Gradient-flow optimization is usually viewed as an algorithmic procedure for minimizing empirical loss, with training duration selected by validation or heuristic early-stopping rules. We develop a statistical inference framework for the gradient-flow training trajectory itself. The central object is fixed-operator squared-error gradient flow: whenever the fitted value evolves through a time-invariant positive semidefinite training operator, the trained model output at each training time is exactly equivalent to the best linear unbiased predictor, or empirical-Bayes posterior mean, under a corresponding random-effects model. Under this representation, training time becomes a variance-component parameter governing how variance is reallocated from residual noise to structured signal.
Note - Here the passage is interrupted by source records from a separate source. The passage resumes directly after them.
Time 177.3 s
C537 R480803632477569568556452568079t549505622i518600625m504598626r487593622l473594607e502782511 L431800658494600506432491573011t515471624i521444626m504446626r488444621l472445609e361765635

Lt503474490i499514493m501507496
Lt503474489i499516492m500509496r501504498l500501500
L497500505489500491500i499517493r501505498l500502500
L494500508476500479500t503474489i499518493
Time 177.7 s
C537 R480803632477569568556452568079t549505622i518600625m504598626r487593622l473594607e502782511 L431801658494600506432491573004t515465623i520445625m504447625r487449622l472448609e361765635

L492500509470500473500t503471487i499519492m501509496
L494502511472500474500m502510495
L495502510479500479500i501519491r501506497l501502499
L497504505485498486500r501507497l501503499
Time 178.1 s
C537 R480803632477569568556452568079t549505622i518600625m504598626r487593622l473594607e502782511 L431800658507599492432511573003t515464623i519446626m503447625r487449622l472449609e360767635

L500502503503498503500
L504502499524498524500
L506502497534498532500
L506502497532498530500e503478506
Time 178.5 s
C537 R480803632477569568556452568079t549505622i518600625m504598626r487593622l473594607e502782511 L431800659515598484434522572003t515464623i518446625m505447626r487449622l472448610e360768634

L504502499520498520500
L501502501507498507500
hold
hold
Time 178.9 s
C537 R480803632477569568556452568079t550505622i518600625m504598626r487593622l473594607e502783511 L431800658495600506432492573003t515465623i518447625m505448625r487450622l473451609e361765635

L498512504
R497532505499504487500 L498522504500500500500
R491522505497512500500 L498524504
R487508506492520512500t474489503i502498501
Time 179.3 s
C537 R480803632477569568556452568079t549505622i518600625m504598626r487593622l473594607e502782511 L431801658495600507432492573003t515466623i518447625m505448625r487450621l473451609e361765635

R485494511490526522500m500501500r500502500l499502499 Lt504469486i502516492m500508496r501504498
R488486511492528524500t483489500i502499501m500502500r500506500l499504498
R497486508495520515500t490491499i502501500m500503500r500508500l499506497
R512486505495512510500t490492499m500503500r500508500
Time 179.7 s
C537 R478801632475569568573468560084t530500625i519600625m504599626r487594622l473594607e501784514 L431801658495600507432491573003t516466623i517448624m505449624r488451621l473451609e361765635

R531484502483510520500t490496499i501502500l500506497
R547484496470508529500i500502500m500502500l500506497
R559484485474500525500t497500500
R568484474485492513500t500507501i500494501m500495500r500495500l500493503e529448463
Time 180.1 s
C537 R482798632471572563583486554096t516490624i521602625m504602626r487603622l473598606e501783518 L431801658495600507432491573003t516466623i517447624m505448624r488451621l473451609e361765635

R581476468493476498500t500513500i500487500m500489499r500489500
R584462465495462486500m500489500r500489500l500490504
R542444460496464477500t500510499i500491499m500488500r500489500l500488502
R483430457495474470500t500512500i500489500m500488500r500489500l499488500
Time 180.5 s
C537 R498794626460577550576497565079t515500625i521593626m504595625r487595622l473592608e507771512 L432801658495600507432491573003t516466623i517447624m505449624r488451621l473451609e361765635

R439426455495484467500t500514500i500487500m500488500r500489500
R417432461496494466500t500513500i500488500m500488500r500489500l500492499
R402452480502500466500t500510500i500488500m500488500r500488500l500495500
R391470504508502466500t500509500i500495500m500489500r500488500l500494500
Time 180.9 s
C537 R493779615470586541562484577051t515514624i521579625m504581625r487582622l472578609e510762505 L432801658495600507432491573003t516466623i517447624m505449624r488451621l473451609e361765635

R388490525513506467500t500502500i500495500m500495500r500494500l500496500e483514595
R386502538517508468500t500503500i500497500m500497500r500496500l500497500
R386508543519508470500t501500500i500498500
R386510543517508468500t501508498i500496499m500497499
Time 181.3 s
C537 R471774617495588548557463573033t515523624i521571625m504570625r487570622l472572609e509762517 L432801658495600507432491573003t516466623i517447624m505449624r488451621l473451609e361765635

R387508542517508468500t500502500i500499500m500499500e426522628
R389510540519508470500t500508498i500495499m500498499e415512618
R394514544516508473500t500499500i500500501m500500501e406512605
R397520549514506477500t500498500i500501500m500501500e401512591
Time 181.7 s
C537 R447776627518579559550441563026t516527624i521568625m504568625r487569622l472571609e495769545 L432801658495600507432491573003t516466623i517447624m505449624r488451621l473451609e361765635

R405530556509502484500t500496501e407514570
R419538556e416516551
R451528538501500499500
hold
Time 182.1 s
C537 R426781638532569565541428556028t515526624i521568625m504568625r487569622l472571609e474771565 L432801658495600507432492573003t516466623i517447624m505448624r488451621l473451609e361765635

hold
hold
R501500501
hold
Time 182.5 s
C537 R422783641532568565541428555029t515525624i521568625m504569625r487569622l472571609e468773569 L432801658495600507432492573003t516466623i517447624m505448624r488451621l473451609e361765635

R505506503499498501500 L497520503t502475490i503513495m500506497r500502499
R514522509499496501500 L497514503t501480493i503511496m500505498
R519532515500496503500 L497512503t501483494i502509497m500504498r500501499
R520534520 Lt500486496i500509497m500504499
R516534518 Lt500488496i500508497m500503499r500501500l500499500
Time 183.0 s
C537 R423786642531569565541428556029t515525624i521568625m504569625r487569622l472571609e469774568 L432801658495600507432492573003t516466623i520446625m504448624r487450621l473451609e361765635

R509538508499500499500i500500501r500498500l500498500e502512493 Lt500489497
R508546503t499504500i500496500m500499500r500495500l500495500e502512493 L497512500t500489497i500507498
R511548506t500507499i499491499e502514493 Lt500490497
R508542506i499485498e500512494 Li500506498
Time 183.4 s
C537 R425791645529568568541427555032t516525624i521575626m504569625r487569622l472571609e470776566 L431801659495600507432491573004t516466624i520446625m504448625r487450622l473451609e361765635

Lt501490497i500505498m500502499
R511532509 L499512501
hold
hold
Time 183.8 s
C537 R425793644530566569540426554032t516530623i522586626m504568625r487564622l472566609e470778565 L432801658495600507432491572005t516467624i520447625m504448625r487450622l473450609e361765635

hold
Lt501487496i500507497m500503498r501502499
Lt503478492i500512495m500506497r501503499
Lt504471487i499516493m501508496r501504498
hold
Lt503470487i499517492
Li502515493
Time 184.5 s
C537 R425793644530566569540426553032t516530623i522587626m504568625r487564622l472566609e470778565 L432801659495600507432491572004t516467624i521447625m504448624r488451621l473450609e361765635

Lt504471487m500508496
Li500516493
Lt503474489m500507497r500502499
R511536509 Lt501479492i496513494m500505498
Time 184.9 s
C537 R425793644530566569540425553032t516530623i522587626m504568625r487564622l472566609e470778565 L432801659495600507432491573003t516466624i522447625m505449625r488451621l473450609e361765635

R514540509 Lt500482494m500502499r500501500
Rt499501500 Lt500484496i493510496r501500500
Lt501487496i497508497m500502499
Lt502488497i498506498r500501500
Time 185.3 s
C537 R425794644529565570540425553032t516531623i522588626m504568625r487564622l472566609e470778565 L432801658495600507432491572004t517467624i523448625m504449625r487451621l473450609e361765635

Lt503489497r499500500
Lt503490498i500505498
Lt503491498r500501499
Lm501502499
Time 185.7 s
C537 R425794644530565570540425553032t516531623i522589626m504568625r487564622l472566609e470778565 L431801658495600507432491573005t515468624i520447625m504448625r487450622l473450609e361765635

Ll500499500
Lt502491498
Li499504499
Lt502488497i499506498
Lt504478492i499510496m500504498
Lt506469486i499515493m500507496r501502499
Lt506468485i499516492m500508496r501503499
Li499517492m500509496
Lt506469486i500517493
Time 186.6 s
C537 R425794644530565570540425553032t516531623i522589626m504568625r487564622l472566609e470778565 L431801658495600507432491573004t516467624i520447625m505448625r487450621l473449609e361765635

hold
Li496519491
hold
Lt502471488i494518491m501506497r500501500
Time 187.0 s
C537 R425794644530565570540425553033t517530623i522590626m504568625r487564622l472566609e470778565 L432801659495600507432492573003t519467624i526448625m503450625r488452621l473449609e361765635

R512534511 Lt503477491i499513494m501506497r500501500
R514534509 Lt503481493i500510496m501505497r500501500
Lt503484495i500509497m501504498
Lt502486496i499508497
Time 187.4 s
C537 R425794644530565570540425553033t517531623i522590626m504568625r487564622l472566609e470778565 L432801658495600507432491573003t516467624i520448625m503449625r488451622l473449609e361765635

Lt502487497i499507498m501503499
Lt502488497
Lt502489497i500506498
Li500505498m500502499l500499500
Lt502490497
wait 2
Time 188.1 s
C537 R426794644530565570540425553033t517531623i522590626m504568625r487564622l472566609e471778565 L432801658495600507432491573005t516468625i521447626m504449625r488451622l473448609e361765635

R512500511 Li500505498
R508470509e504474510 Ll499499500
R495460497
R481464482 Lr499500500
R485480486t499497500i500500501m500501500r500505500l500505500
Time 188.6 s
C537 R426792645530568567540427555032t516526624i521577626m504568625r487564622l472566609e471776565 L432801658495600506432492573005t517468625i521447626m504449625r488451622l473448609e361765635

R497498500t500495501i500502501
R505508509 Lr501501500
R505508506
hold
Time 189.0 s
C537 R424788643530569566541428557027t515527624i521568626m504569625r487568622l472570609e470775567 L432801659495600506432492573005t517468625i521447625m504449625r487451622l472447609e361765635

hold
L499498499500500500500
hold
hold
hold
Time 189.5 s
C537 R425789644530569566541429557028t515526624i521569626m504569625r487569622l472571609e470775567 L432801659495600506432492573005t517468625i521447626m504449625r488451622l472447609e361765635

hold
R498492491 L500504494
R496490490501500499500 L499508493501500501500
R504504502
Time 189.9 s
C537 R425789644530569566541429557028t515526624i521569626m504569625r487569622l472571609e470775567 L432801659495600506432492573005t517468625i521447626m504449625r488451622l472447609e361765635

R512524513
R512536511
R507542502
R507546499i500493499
This turns two basic training decisions into inferential problems. First, whether training is needed is formulated as a variance-component test for signal beyond initialization. Second, how long to train is formulated as restricted maximum likelihood (REML) estimation of the training-time variance component. The resulting REML-guided early stopping rule has a spectral interpretation: it selects the training time at which optimized spectral losses become empirically decorrelated from the eigenvalues of the training operator, yielding an effective degrees-of-freedom measure for the evolving trained model. We establish asymptotic prediction optimality for fixed-design in-sample risk and, under additional kernel regularity conditions, random-design out-of-sample risk. Deep learning models in fixed-kernel gradient regimes provide canonical modern-AI instantiations of the theory. Numerical experiments and a UK Biobank proteomics application show that the proposed inferential approach attains competitive prediction accuracy while reducing the reliance on validation splits and repeated checkpoint evaluation.